What are the common applications for these sorts of GPU-accelerated FFTs? We mostly just solved problems analytically in undergrad, and the little bit of naive coding we did seemed pretty fast. I feel like this must be used for problems I would have learned about in grad school, if I had continued in electrical engineering.
I have used VkFFT to create GPU version of a magnetic simulation software Spirit (https://github.com/DTolm/spirit).
Except for FFT it also has a lot of general linear algebra routines, like efficient GPU reduce/scan and system solvers, like CG, LBFGS, VP, Runge-Kutta and Depondt. This version of Spirit is faster than CUDA based software that has been out and updated for ~6 years due to the fact that I have full control over all the code I use.
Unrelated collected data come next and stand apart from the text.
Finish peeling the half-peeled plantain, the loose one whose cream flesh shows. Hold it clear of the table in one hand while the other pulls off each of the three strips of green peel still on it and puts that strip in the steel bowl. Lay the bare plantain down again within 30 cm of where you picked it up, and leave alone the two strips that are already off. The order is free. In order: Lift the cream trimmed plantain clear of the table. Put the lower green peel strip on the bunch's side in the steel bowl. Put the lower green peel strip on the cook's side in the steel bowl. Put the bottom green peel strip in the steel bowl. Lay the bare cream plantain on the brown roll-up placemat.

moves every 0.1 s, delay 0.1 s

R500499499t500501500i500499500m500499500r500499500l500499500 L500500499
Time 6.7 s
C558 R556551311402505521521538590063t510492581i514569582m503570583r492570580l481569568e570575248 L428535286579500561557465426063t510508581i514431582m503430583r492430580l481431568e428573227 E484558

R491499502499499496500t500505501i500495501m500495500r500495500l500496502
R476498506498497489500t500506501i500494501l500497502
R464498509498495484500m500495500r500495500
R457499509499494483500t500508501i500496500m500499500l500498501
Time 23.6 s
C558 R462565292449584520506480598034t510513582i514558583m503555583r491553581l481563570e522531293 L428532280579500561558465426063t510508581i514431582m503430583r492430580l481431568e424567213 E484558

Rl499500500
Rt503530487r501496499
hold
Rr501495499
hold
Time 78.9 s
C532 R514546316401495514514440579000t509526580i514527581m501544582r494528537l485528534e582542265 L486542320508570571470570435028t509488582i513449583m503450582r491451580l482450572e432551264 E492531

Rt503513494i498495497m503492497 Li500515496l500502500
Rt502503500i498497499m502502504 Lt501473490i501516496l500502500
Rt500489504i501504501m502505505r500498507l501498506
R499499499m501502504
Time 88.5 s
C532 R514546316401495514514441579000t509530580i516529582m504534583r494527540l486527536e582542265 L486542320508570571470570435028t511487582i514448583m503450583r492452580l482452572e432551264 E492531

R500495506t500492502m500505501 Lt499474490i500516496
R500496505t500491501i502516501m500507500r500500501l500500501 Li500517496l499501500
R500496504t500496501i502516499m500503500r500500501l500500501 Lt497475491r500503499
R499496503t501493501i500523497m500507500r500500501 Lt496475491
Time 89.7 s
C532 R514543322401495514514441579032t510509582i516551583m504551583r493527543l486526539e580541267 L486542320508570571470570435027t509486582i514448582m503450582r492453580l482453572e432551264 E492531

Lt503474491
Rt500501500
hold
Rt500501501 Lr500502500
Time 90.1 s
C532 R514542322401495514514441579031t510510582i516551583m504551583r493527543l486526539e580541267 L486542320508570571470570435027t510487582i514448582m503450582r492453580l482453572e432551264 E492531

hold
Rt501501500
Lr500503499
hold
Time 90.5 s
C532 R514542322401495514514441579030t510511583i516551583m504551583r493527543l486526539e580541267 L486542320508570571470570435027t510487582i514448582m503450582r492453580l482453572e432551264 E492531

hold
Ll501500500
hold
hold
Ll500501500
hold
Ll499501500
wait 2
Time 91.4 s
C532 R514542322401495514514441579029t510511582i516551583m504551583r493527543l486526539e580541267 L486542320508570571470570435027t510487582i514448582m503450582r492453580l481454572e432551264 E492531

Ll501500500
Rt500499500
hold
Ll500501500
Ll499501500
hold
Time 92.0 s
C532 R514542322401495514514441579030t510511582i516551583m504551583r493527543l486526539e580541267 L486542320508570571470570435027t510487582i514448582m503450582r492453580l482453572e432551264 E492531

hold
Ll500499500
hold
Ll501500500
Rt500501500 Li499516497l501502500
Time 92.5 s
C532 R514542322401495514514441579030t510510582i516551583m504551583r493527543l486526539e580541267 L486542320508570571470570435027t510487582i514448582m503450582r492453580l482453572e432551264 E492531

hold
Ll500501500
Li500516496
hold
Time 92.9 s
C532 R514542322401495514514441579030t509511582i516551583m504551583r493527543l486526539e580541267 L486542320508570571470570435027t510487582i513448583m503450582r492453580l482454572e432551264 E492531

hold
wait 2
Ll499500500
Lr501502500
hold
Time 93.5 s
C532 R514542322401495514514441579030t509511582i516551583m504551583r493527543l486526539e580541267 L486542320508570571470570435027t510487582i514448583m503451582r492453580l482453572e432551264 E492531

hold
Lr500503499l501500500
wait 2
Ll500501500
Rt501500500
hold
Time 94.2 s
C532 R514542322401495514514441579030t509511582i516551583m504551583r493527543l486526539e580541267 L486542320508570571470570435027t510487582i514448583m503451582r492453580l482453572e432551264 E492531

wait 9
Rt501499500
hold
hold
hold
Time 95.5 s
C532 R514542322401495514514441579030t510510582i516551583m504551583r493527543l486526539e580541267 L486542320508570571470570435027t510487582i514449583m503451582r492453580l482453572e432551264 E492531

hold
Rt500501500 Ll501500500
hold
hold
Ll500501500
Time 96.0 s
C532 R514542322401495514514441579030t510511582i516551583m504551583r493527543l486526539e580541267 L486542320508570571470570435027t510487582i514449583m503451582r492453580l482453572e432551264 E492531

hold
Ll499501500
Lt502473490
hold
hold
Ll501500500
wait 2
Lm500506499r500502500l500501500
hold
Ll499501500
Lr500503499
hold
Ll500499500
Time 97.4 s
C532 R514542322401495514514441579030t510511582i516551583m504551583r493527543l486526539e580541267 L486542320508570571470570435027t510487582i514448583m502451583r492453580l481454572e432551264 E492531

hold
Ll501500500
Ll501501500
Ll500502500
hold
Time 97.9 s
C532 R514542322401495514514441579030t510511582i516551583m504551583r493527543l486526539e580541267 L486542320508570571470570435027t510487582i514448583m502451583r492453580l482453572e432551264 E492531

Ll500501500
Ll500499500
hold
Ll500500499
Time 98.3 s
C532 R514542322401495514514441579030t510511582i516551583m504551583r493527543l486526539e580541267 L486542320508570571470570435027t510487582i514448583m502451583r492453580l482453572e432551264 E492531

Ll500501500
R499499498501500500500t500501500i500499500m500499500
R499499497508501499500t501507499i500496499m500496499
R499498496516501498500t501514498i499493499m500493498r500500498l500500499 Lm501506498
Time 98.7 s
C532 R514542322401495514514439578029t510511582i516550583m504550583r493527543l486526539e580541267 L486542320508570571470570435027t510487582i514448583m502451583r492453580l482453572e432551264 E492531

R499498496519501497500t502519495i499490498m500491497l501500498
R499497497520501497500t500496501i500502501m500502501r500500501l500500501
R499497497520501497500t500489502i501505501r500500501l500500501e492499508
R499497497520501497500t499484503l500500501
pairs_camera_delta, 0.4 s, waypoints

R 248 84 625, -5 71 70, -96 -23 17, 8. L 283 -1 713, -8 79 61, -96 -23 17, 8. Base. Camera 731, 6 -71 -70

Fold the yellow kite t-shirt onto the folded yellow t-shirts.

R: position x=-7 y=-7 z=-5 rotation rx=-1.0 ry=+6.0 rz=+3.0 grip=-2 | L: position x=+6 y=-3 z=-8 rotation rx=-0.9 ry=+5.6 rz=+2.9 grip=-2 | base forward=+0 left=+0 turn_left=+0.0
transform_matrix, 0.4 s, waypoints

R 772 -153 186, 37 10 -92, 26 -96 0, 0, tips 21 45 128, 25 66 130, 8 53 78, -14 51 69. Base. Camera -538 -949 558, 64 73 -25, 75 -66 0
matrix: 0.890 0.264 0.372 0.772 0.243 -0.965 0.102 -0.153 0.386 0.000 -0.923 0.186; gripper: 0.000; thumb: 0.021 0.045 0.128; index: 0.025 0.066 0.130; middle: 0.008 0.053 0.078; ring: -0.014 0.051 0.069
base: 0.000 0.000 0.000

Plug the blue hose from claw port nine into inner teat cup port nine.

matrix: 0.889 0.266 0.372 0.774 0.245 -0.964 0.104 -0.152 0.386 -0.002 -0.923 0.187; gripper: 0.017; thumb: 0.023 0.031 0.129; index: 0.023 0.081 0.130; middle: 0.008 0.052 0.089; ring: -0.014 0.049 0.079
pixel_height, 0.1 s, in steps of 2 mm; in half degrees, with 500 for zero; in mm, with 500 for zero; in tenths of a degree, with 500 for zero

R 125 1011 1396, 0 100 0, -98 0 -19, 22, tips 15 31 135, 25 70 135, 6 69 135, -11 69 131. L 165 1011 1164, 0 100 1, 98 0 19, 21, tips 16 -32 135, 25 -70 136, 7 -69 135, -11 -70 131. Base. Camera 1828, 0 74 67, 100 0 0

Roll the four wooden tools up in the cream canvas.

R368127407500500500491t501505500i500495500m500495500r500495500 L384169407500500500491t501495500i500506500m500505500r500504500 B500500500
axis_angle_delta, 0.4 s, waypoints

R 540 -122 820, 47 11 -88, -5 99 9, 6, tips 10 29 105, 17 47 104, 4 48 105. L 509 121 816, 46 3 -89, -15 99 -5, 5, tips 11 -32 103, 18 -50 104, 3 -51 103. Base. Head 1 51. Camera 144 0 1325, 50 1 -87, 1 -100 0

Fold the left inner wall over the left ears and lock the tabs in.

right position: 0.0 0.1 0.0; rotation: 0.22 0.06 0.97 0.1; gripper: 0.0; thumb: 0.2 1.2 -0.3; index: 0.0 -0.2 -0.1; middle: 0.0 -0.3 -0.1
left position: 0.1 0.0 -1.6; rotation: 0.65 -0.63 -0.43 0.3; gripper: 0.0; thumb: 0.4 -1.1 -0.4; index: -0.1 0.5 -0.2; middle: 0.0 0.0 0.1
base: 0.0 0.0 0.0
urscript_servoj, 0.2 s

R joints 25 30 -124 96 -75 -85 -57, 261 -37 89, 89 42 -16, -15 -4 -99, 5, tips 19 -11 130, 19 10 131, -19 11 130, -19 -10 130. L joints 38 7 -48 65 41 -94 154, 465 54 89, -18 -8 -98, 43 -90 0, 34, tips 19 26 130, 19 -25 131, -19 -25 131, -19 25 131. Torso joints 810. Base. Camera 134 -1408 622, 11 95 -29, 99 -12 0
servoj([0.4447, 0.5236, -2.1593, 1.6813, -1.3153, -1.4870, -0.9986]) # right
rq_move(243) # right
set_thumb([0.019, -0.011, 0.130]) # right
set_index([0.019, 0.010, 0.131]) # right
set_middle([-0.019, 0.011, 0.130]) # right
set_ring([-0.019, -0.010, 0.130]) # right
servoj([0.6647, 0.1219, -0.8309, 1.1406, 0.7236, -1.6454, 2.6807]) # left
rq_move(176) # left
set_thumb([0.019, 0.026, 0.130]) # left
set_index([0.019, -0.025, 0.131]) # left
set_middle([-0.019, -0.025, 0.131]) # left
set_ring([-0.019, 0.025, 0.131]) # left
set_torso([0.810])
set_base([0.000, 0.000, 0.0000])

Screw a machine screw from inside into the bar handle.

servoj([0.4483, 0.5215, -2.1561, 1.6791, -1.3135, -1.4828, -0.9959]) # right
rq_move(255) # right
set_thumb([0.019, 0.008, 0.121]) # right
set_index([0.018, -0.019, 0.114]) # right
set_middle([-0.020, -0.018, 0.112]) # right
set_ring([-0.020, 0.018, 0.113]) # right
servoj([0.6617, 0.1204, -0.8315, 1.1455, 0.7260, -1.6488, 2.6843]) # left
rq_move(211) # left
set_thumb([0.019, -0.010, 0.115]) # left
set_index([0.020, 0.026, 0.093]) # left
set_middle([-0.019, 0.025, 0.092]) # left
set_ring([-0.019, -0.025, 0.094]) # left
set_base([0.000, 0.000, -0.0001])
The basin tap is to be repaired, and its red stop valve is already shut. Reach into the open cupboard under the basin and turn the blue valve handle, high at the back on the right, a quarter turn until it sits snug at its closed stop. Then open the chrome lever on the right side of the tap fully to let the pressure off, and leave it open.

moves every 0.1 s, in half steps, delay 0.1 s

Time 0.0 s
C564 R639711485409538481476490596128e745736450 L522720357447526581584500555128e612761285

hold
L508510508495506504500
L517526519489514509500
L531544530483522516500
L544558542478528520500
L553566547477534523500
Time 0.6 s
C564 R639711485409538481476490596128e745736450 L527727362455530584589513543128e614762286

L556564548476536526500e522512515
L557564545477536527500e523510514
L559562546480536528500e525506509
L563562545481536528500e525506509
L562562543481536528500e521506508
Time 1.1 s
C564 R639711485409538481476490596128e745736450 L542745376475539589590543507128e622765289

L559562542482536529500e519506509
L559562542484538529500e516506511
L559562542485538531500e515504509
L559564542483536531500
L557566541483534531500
You might want to check the discussions on reddit for this project: https://www.reddit.com/r/MachineLearning/comments/ilcw2f/p_v... and https://www.reddit.com/r/programming/comments/il9sar/vulkan_...
MD simulations rely on FFT but I'm not sure how much is typically (or can be) done on the GPU. For example, NAMD employs cuFFT on the GPU in some cases. (https://aip.scitation.org/doi/10.1063/5.0014475)
He is not wrong, convolutions between an image and a small kernel can be done faster by direct multiplication than by padding the kernel and performing FFT + iFFT. This is what tensor cores are aiming to do really fast. However, doing a convolution betwen an image and a kernel with the similar size is the general use case for the convolution theorem and is the thing that is currently implemented in VkFFT.
The same as any FFT, but accelerated; with the tradeoff that the cost of moving data from and to the GPU needs to be amortized.
It's also a good proof of concept for other kinds of GPU computations.